Être à la fois observateur et acteur de cette mémoire, à travers des livres, des portraits, des enquêtes, c’est justement essayer de transformer la mémoire en ressource politique plutôt qu’en simple refuge. Une mémoire nationale ou diasporique bien travaillée ne se réduit pas à la commémoration du génocide ou à la nostalgie d’un âge d’or perdu : elle sert à définir qui est le « nous » arménien aujourd’hui, quelles continuités on assume, quelles ruptures on accepte, quelles priorités on se donne. C’est ce socle symbolique qui permet ensuite à un petit État d’affirmer ses intérêts, d’expliquer au monde pourquoi son existence compte, et sur quoi repose sa légitimité.

Du côté de la diaspora, la mémoire joue un rôle tout aussi stratégique. Elle maintient un lien transgénérationnel avec un État qui, sinon, risquerait d’être perçu comme lointain, faible ou décevant.
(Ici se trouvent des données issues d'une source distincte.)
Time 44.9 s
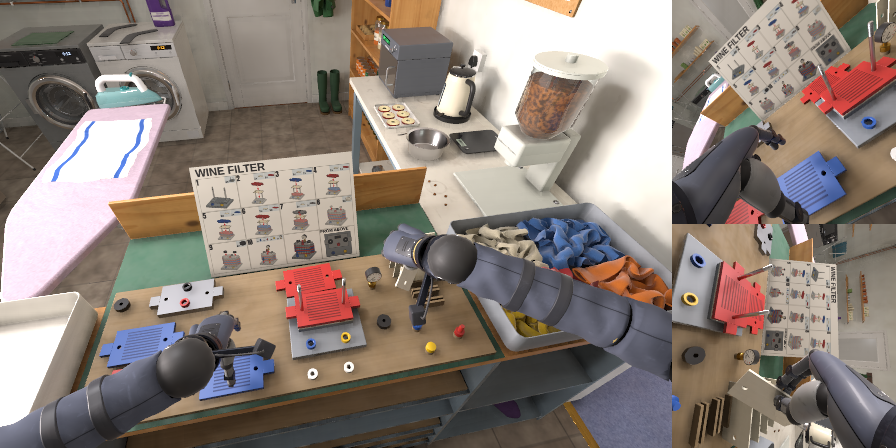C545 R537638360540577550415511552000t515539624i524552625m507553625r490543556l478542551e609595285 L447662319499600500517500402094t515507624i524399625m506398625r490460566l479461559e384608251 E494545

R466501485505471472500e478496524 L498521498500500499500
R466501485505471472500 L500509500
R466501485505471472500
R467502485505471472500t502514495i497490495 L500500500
Mais là encore, tout dépend de la manière dont cette mémoire est construite : si elle se fige dans le seul registre victimaire, elle enferme l’Arménie dans le passé et la condamne à demander réparation sans jamais penser puissance. Si, au contraire, elle articule le passé tragique avec les défis présents – souveraineté, sécurité, justice, émigration massive – elle peut nourrir une solidarité active, des investissements, des relais politiques, une diplomatie diasporique assumée.

Enfin, il y a un enjeu de lucidité. Construire une mémoire, ce n’est pas fabriquer une légende nationale consolante, c’est accepter de regarder aussi les angles morts, les responsabilités propres, les occasions manquées. Pour moi, la mémoire ne contribue à la stratégie arménienne que si elle aide à mieux comprendre pourquoi nous en sommes arrivés là, et donc à éviter de reproduire les mêmes impasses, les mêmes erreurs. À cette condition seulement, ce travail de mémoire – en Arménie comme en diaspora – peut devenir un pilier de la souveraineté d’un petit État : non pas seulement se souvenir de ce que l’on a subi, mais clarifier ce que l’on veut devenir.
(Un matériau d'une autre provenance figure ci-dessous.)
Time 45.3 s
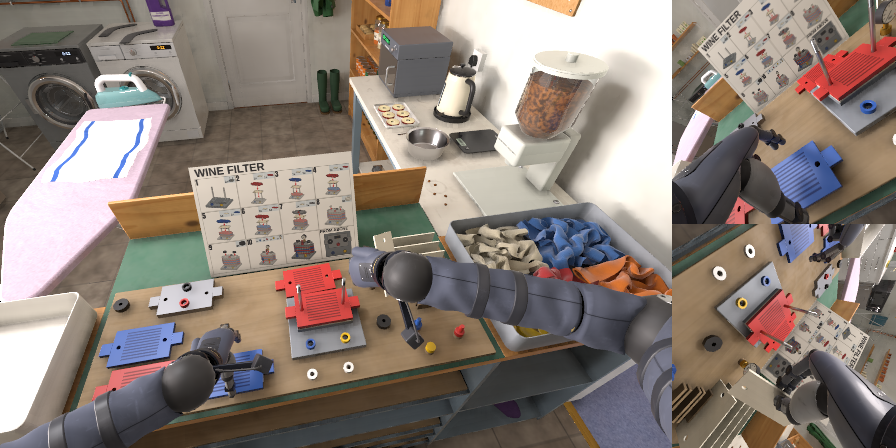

Après ce recueil d’escales, envisagez-vous d’explorer d’autres « escales » géographiques ou diasporiques pour prolonger la réflexion ? Quels thèmes ou zones stratégiques vous semblent encore sous-explorés ?

Oui, j’envisage de poursuivre ces « escales », parce que ce format – fragments, terrains, portraits, analyses – permet d’attraper des réalités mouvantes sans les figer dans un grand récit théorique. Plusieurs zones, plusieurs diasporas me semblent encore sous-explorées et mériteraient d’être intégrées dans une réflexion plus large.

D’abord, l’axe Europe de l’Est – mer Noire – Caucase élargi, notamment l’Ukraine, la Géorgie, la Roumanie, la Pologne. Ces espaces sont aujourd’hui au cœur d’une recomposition stratégique que l’Arménie ne peut ignorer : corridors énergétiques, compétition OTAN–Russie, fragilité des États menacés, diplomaties diasporiques balbutiantes. Comprendre comment ces pays articulent souveraineté, dépendances et alliances permettrait de relire autrement le dilemme arménien.

Ensuite, je souhaite explorer des diasporas “sœurs”, non pas au sens culturel, mais structurel : les diasporas assyrienne, copte, libanaise, syriaque, palestinienne, qui connaissent le même défi d’articuler survie locale, mémoire traumatique et existence transnationale. On y retrouve des questions proches : comment maintenir une langue quand le territoire se délite ; comment produire un récit collectif sans État fort ; comment peser politiquement depuis l’exil.

Il y a aussi des zones où l’on parle beaucoup, mais trop vite : le Golfe, l’Asie centrale, où émergent de nouvelles circulations arméniennes – étudiants, travailleurs, entrepreneurs – qui pourraient redessiner la carte diasporique des années à venir. Ce sont des « escales » moins visuelles que Beyrouth ou Istanbul, mais stratégiquement cruciales.

Enfin, un champ me semble encore très insuffisamment exploré : les nouvelles mobilités post-2020. L’exil arménien en Europe, les communautés qui se recomposent à Prague, Madrid, Berlin ou Lisbonne. Comprendre ces trajectoires, c’est comprendre une part du futur de l’Arménie. Au fond, l’ambition reste la même : multiplier les escales pour mieux saisir une géographie stratégique en recomposition, et comprendre comment l’Arménie — État et diaspora — peut continuer à exister en pensant ses marges autant que son centre.